Representative democracy should not be discarded as a decaying ruin, but renewed as an indispensable horizon—a system capable of withstanding both the tyranny of elites and the tyranny of the crowd.


 

References

Crouch, C. (2004). Post-Democracy. Cambridge: Polity Press.

Fung, A. (2006). “Varieties of participation in complex governance.” Public Administration Review66(s1), 66–75. https://doi.org/10.1111/j.1540-6210.2006.00667.x

Madison, J. (1788). The Federalist No. 10. In: A. Hamilton, J. Madison, & J. Jay, The Federalist Papers. New York: Independent Journal.

Mair, P. (2013). Ruling the Void: The Hollowing of Western Democracy. London: Verso.

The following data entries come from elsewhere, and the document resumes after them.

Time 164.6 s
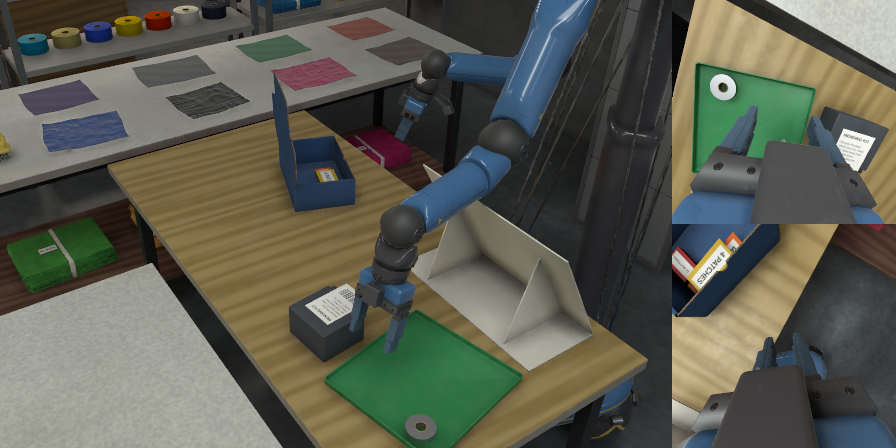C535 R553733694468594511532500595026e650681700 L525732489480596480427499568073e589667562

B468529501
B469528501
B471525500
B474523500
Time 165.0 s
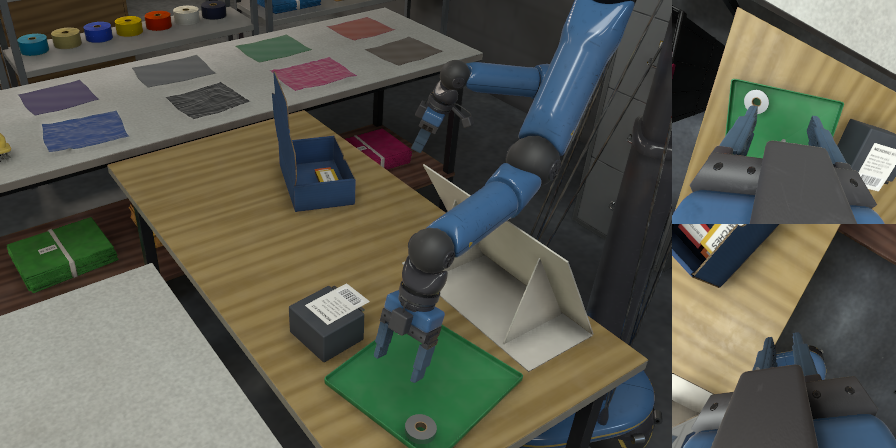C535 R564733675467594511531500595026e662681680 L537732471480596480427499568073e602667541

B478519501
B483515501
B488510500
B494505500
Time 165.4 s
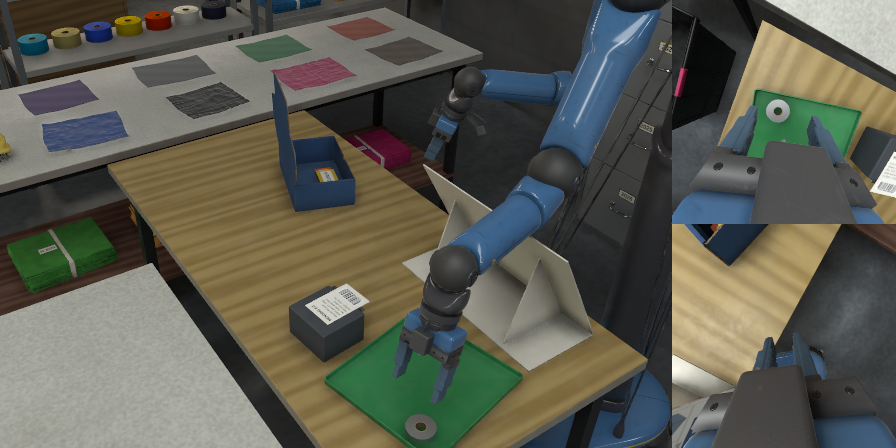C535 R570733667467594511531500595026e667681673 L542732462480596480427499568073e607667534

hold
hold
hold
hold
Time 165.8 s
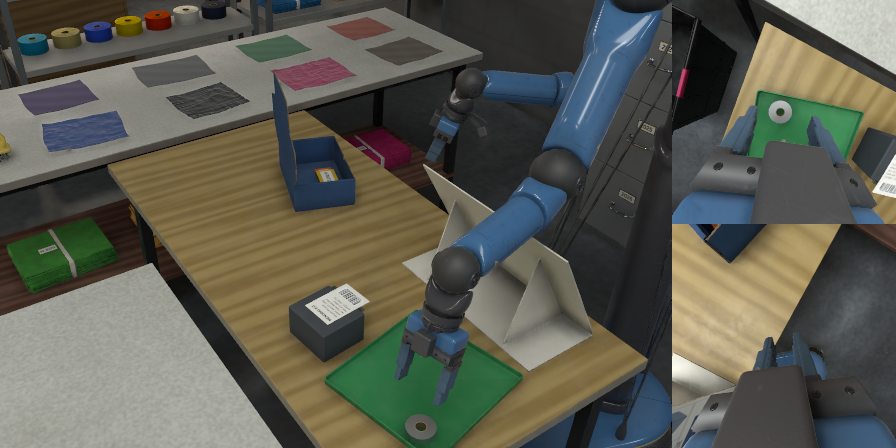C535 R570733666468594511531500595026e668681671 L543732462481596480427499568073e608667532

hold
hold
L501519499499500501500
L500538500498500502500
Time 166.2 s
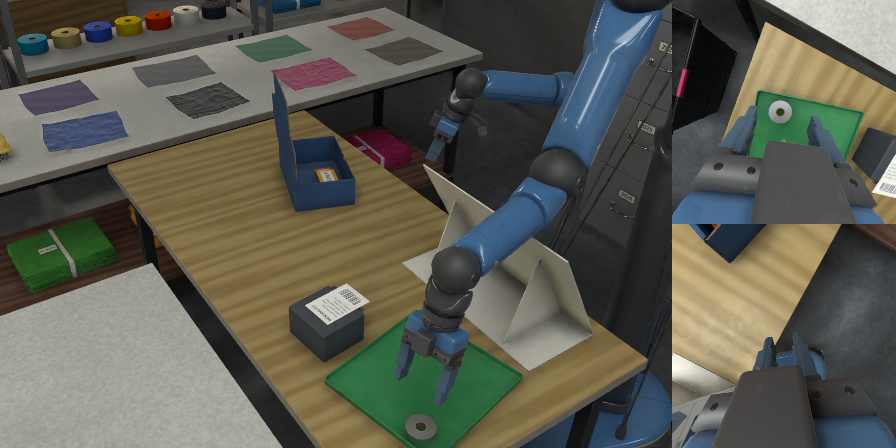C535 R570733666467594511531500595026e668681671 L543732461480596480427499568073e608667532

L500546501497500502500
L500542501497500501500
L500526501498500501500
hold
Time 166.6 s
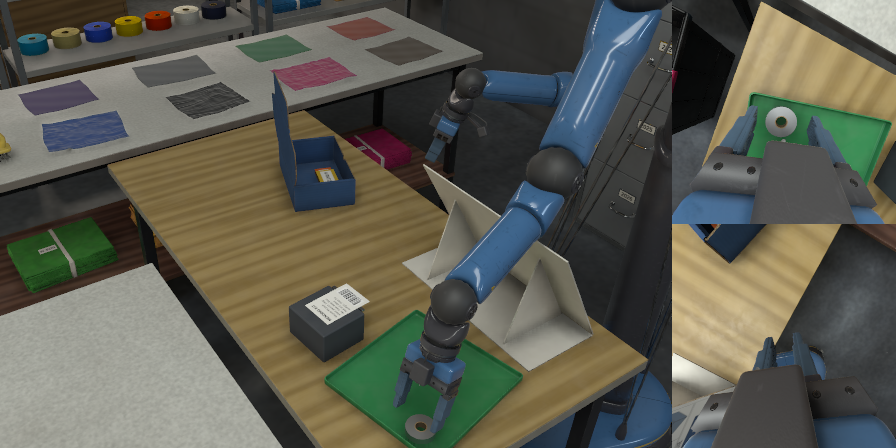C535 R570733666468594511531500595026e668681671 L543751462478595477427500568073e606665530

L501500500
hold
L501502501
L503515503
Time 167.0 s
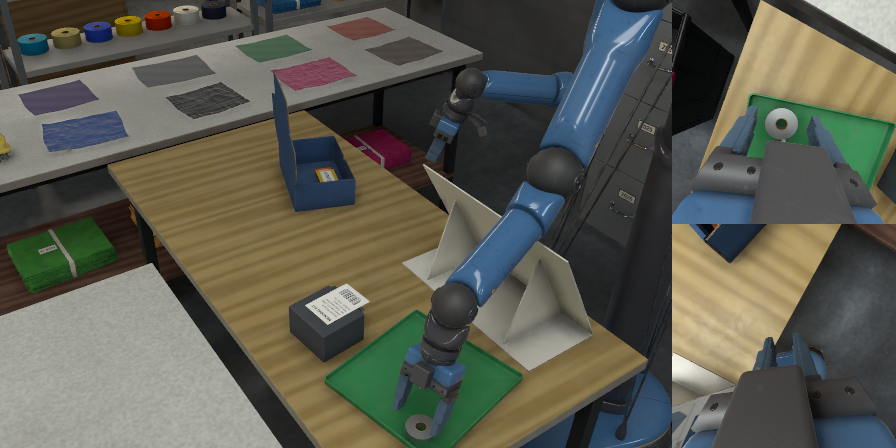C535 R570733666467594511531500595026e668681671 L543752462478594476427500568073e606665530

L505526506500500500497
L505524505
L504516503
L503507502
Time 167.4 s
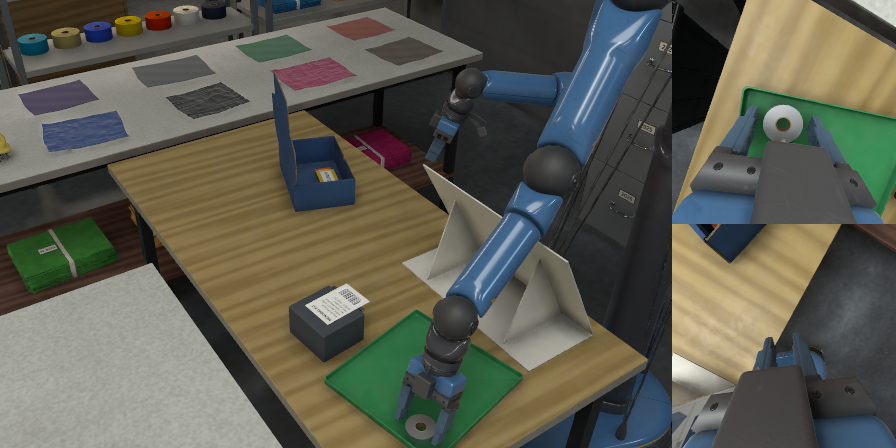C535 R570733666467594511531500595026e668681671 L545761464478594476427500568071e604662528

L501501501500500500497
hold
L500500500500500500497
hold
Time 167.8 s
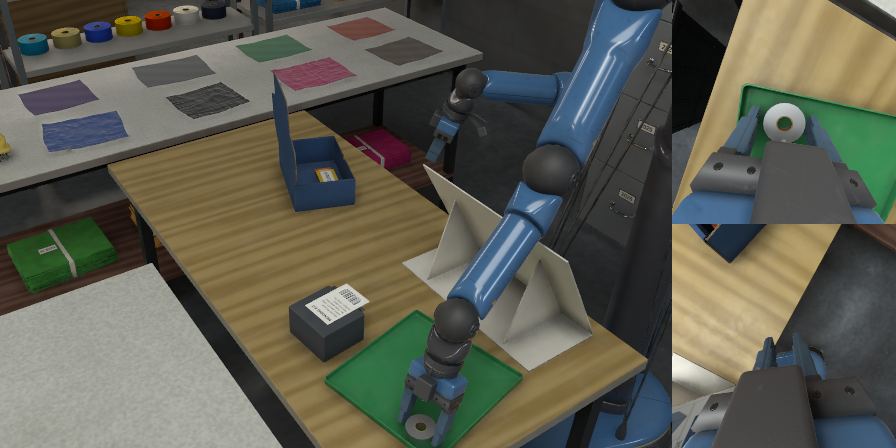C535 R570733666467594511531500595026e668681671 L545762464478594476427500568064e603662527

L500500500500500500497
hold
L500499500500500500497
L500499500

Manin, B. (1997). The Principles of Representative Government. Cambridge: Cambridge University Press.

Mouffe, C. (2005). On the Political. London: Routledge.

Mounk, Y. (2018). The People vs. Democracy: Why Our Freedom Is in Danger and How to Save It. Cambridge, MA: Harvard University Press.

Müller, J.-W. (2016). What Is Populism? Philadelphia: University of Pennsylvania Press.

Norris, P., & Inglehart, R. (2019). Cultural Backlash: Trump, Brexit, and Authoritarian Populism. Cambridge: Cambridge University Press.

Pitkin, H. F. (1967). The Concept of Representation. Berkeley: University of California Press.

Rosanvallon, P. (2008). La légitimité démocratique: Impartialité, réflexivité, proximité. Paris: Seuil.

Sunstein, C. R. (2017). #Republic: Divided Democracy in the Age of Social Media. Princeton, NJ: Princeton University Press.